Сигма невозмутимо наблюдала за ним, потом сделала жест, обозначающий: «Дайте мне». Хозяин беспрекословно передал ей медные тарелки. Вообще, я не устаю удивляться той реальной власти, которую имеет Сигма в нашем магазине. Притом, что она даже не родственница Шнеерзона и вообще не еврейка, судя по внешности.

Сигма взяла литавры своими узкими ладонями, сначала слегка дотронулась краешком одной тарелки до другой, отчего возник тончайший и нежнейший звук, похожий на натянутую серебряную проволоку, а потом вдруг резко соединила тарелки, произведя тот самый звон, который зовется малиновым.

Шнеерзон утер слезу и сказал:

– Си, ты гениальна. Как всегда. Купи себе мороженое.

И положил перед ней на прилавок сотенную. Сигма не моргнув убрала сотенную в кошелек.

Таким образом она зарабатывает нередко. Причем не только от Шнеерзона, но и от посетителей-музыкантов, знающих толк в звукоизвлечении.

Чаще всего ей приходится играть на роялях, демонстрируя их звук. Шнеерзон при этом стоит, опершись на крышку, как оперный маэстро, глаза его сияют, всем своим видом он говорит: таки вы видели такие инструменты и такую игру?

Когда Си спрашивают, где она училась, она пожимает плечами и загадочно улыбается. Но Шнеерзон под большим секретом и только своим (таких у него полгорода) уверяет, что у Сигмы нет никакого музыкального образования. Вообще никакого.

Во-вторых, внешность ее весьма экстравагантна. Она высокая, смуглая, лицом напоминает то ли индианку, то ли филиппинку. Длинные черные волосы заплетены в десятки тонких африканских косичек-дредов. Природное изящество таково, что даже я, не слишком чувствительный к таким вещам, успеваю оценить излом руки в жесте, которым Си указывает на тот или иной инструмент: «Могу предложить это…»
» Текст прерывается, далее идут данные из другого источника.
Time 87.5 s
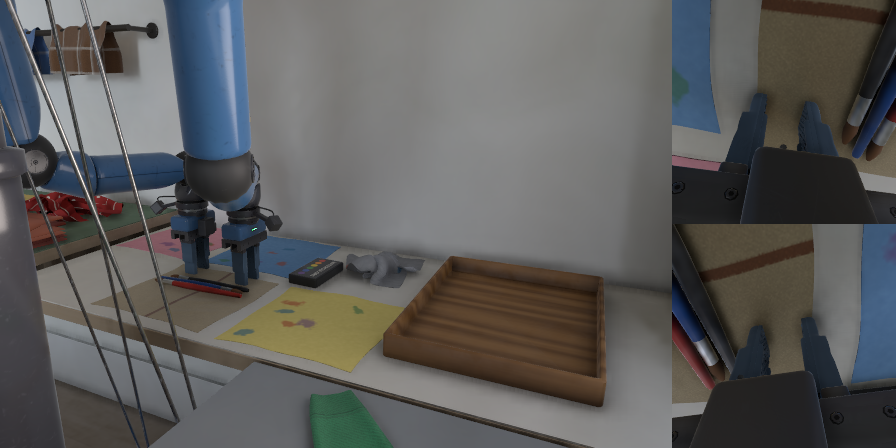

Бизнес Шнеерзона целиком держится на этой загадочной девушке. Хорошо, что старик это понимает. Я не знаю, сколько он платит Сигме, но думаю, что не меньше штуки.

При том, что она явно нерусских корней, говорит по-русски чисто, без всякого акцента да еще с молодежным сленгом, которого неизвестно где нахваталась.
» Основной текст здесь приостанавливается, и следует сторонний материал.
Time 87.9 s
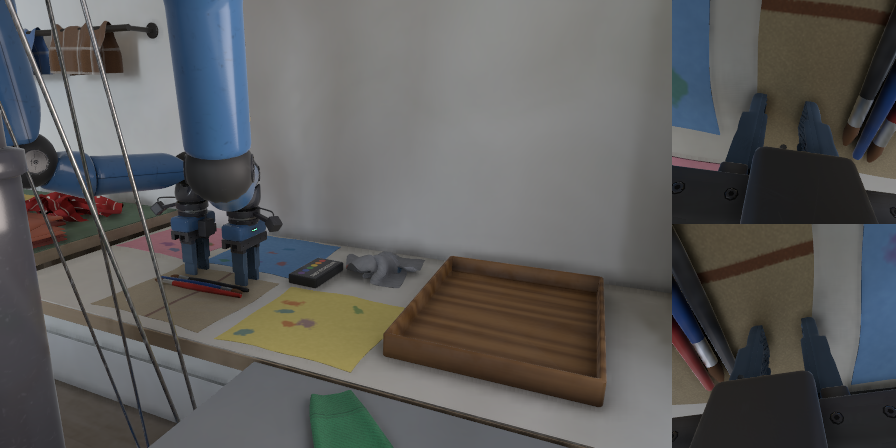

Поначалу Си (так ее зовут практически все, даже постоянные покупатели) обращала на меня внимания не больше, чем на железный стул, на котором я сидел при входе, – в камуфляжной форме с пистолетом на боку.

Но все изменилось в одночасье.

Однажды я зашел в небольшой зал магазина, где Шнеерзон продавал светомузыкальные эффекты. Как раз в тот момент Сигма показывала там действие установки каким-то парням из ночного клуба. Мигали стробоскопы, грохотала музыка, а Сигма извивалась в центре зала в длинной юбке.

Она еще и танцует, как богиня.

Внезапно она остановилась и уставилась на меня в синих вспышках фонарей. Глаза меня поразили: черные, глубокие, страшные.

– Ты… что? – прошептал я, но слов все равно слышно не было.

Она разом вырубила музыку и включила обычный свет.

– Как тебя зовут? – тихо спросила Си.

– Женя. Евгений… – я растерялся, я ведь работал уже две недели, могла бы и запомнить.